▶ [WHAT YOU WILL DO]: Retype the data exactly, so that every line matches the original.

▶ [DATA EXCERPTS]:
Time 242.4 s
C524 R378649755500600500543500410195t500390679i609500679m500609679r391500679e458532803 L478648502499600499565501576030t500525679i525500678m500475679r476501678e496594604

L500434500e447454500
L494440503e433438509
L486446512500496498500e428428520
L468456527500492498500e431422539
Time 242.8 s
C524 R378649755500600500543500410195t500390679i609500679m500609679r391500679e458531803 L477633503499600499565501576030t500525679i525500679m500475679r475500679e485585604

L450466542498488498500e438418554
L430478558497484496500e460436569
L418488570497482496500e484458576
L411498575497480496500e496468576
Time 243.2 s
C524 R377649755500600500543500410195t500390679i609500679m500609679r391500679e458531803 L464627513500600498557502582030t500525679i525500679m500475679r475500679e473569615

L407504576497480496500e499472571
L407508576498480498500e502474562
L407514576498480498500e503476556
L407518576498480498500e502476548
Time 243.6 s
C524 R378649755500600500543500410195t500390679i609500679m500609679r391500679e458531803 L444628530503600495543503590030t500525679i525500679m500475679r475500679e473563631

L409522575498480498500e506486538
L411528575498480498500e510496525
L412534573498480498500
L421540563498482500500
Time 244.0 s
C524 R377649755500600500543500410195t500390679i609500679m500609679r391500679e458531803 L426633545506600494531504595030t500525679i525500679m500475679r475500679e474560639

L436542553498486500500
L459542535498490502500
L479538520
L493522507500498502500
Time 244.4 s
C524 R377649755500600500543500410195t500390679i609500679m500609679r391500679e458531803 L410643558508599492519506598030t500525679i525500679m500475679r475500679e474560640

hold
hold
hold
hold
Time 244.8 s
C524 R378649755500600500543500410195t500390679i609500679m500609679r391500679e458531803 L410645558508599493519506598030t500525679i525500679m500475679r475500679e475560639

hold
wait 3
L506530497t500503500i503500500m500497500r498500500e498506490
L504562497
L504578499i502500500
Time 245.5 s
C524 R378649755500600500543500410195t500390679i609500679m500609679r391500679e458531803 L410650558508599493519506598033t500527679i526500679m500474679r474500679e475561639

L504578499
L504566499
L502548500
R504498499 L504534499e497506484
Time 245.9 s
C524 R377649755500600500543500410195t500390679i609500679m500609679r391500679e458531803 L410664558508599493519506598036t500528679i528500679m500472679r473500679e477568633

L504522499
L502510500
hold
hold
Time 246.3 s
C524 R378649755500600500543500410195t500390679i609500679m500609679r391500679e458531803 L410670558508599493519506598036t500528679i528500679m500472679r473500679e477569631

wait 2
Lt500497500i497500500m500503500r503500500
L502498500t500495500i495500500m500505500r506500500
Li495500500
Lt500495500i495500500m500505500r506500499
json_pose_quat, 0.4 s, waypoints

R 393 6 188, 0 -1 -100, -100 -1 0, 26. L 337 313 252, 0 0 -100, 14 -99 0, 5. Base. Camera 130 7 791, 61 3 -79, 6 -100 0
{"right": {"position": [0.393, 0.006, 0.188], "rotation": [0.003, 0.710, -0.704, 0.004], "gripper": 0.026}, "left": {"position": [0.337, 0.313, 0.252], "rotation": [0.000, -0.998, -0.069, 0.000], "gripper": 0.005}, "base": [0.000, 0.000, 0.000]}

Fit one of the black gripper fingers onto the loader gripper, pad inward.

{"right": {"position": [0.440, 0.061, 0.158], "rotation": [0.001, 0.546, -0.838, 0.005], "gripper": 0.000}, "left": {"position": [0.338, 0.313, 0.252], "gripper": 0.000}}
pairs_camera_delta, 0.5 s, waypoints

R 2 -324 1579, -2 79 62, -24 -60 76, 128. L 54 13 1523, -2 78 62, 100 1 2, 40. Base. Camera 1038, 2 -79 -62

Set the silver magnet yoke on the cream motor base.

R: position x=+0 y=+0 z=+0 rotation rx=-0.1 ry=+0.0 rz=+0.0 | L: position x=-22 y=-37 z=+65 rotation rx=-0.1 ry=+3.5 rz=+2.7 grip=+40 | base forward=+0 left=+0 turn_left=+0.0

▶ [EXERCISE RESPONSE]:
Time 242.4 s
C524 R378649755500600500543500410195t500390679i609500679m500609679r391500679e458532803 L478648502499600499565501576030t500525679i525500678m500475679r476501678e496594604

L500434500e447454500
L494440503e433438509
L486446512500496498500e428428520
L468456527500492498500e431422539
Time 242.8 s
C524 R378649755500600500543500410195t500390679i609500679m500609679r391500679e458531803 L477633503499600499565501576030t500525679i525500679m500475679r475500679e485585604

L450466542498488498500e438418554
L430478558497484496500e460436569
L418488570497482496500e484458576
L411498575497480496500e496468576
Time 243.2 s
C524 R377649755500600500543500410195t500390679i609500679m500609679r391500679e458531803 L464627513500600498557502582030t500525679i525500679m500475679r475500679e473569615

L407504576497480496500e499472571
L407508576498480498500e502474562
L407514576498480498500e503476556
L407518576498480498500e502476548
Time 243.6 s
C524 R378649755500600500543500410195t500390679i609500679m500609679r391500679e458531803 L444628530503600495543503590030t500525679i525500679m500475679r475500679e473563631

L409522575498480498500e506486538
L411528575498480498500e510496525
L412534573498480498500
L421540563498482500500
Time 244.0 s
C524 R377649755500600500543500410195t500390679i609500679m500609679r391500679e458531803 L426633545506600494531504595030t500525679i525500679m500475679r475500679e474560639

L436542553498486500500
L459542535498490502500
L479538520
L493522507500498502500
Time 244.4 s
C524 R377649755500600500543500410195t500390679i609500679m500609679r391500679e458531803 L410643558508599492519506598030t500525679i525500679m500475679r475500679e474560640

hold
hold
hold
hold
Time 244.8 s
C524 R378649755500600500543500410195t500390679i609500679m500609679r391500679e458531803 L410645558508599493519506598030t500525679i525500679m500475679r475500679e475560639

hold
wait 3
L506530497t500503500i503500500m500497500r498500500e498506490
L504562497
L504578499i502500500
Time 245.5 s
C524 R378649755500600500543500410195t500390679i609500679m500609679r391500679e458531803 L410650558508599493519506598033t500527679i526500679m500474679r474500679e475561639

L504578499
L504566499
L502548500
R504498499 L504534499e497506484
Time 245.9 s
C524 R377649755500600500543500410195t500390679i609500679m500609679r391500679e458531803 L410664558508599493519506598036t500528679i528500679m500472679r473500679e477568633

L504522499
L502510500
hold
hold
Time 246.3 s
C524 R378649755500600500543500410195t500390679i609500679m500609679r391500679e458531803 L410670558508599493519506598036t500528679i528500679m500472679r473500679e477569631

wait 2
Lt500497500i497500500m500503500r503500500
L502498500t500495500i495500500m500505500r506500500
Li495500500
Lt500495500i495500500m500505500r506500499
json_pose_quat, 0.4 s, waypoints

R 393 6 188, 0 -1 -100, -100 -1 0, 26. L 337 313 252, 0 0 -100, 14 -99 0, 5. Base. Camera 130 7 791, 61 3 -79, 6 -100 0
{"right": {"position": [0.393, 0.006, 0.188], "rotation": [0.003, 0.710, -0.704, 0.004], "gripper": 0.026}, "left": {"position": [0.337, 0.313, 0.252], "rotation": [0.000, -0.998, -0.069, 0.000], "gripper": 0.005}, "base": [0.000, 0.000, 0.000]}

Fit one of the black gripper fingers onto the loader gripper, pad inward.

{"right": {"position": [0.440, 0.061, 0.158], "rotation": [0.001, 0.546, -0.838, 0.005], "gripper": 0.000}, "left": {"position": [0.338, 0.313, 0.252], "gripper": 0.000}}
pairs_camera_delta, 0.5 s, waypoints

R 2 -324 1579, -2 79 62, -24 -60 76, 128. L 54 13 1523, -2 78 62, 100 1 2, 40. Base. Camera 1038, 2 -79 -62

Set the silver magnet yoke on the cream motor base.

R: position x=+0 y=+0 z=+0 rotation rx=-0.1 ry=+0.0 rz=+0.0 | L: position x=-22 y=-37 z=+65 rotation rx=-0.1 ry=+3.5 rz=+2.7 grip=+40 | base forward=+0 left=+0 turn_left=+0.0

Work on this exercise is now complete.